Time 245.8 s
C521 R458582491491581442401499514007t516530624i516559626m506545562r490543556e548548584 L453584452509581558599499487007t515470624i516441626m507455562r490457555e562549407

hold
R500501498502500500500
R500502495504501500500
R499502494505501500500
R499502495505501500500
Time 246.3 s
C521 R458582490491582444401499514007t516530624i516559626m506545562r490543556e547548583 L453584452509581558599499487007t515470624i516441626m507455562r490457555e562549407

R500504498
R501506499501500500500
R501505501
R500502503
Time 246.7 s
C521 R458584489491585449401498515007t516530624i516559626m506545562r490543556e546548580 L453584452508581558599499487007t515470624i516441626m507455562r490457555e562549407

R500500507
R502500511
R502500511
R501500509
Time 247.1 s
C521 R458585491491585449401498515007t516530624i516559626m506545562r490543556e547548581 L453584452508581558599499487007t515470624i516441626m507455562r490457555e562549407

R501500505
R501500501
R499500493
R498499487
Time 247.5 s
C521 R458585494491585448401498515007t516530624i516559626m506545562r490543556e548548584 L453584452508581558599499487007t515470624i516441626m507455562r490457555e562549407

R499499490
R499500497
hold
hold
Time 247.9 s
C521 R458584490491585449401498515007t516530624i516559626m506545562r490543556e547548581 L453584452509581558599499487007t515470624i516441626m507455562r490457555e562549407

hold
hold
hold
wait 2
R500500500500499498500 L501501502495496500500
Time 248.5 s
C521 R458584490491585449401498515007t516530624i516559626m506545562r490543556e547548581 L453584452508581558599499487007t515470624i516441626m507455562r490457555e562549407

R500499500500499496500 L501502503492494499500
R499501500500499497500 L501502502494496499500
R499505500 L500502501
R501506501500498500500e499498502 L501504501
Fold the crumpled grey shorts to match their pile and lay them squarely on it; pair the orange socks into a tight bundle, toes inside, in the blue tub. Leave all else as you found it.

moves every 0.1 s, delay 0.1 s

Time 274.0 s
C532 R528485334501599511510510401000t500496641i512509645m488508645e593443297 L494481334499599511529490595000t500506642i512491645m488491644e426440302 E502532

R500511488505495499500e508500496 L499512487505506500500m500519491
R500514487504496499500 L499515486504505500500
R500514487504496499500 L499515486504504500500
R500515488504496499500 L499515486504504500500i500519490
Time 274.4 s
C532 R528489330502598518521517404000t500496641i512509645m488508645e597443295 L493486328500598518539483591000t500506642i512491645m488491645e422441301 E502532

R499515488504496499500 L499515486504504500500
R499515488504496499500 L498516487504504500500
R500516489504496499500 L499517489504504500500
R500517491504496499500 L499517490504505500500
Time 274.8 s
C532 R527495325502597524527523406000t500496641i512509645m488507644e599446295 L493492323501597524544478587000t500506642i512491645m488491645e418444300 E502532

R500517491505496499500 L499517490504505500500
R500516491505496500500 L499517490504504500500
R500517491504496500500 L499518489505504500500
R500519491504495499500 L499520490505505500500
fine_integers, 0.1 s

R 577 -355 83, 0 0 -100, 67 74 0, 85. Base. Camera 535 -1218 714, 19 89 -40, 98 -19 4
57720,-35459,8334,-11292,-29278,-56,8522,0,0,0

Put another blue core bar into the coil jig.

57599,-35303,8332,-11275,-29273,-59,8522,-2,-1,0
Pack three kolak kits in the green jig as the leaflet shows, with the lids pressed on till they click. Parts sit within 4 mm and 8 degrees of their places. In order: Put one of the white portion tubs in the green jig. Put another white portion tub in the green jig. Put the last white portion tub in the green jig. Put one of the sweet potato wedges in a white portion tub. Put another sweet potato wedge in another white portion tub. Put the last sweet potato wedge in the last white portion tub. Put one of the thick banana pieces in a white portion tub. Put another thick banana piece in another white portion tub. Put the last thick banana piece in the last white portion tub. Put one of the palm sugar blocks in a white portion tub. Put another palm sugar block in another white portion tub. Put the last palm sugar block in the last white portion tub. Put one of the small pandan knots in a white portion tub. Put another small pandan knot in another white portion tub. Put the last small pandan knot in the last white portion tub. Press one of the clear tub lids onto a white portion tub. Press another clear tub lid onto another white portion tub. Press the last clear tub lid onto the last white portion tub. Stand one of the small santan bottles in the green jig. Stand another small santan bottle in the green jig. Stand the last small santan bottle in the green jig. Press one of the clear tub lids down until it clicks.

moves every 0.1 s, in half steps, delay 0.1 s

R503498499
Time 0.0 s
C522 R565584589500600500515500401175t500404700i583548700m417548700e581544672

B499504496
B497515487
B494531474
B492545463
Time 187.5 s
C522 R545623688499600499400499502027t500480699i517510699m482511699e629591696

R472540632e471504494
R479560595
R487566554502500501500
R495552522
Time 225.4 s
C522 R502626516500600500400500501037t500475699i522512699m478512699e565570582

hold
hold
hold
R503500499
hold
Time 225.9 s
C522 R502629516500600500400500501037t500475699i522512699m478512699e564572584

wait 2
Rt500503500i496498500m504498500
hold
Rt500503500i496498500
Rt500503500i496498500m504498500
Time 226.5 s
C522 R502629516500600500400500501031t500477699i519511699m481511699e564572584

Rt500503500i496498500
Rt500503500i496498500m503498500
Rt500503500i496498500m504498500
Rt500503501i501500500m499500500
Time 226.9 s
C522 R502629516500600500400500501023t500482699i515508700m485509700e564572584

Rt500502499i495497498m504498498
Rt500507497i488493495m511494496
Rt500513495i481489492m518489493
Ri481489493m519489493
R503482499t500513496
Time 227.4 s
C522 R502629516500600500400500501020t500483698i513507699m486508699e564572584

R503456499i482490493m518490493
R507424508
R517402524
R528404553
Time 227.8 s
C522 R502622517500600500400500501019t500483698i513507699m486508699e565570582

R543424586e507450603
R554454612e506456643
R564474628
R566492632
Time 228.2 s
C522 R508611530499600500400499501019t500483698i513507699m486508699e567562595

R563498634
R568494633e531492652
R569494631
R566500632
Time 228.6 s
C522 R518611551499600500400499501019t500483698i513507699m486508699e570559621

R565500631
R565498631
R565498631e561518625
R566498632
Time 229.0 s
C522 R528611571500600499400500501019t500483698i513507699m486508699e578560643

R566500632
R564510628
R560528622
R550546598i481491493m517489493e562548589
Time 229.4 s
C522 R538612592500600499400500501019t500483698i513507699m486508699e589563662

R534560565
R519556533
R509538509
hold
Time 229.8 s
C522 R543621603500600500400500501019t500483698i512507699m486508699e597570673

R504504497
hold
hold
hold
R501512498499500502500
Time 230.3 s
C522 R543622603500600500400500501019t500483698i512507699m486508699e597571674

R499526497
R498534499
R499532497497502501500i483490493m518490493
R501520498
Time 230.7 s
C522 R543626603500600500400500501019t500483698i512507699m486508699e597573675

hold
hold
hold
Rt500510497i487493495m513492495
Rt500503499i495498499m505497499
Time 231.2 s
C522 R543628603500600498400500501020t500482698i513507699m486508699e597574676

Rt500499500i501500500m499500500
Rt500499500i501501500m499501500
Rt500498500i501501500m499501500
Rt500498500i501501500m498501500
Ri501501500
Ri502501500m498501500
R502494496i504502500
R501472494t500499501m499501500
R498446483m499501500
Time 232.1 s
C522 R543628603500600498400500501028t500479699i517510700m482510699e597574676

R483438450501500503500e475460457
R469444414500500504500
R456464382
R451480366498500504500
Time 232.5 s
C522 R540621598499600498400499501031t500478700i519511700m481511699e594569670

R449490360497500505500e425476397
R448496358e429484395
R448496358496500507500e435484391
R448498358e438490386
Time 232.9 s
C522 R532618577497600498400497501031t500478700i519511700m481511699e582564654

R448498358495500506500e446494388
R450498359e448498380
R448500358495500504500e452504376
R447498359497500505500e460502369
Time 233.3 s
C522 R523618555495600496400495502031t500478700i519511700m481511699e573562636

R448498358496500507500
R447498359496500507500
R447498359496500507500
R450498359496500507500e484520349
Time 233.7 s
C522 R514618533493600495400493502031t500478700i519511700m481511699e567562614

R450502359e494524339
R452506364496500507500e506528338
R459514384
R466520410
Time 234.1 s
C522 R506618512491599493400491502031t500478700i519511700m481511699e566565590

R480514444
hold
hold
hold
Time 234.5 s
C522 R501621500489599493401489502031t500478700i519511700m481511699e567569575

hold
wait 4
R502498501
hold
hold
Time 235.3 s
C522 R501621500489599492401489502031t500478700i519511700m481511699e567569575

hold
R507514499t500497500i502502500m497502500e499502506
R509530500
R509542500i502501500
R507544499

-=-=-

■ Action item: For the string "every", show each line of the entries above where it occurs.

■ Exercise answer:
moves every 0.1 s, delay 0.1 s
moves every 0.1 s, in half steps, delay 0.1 s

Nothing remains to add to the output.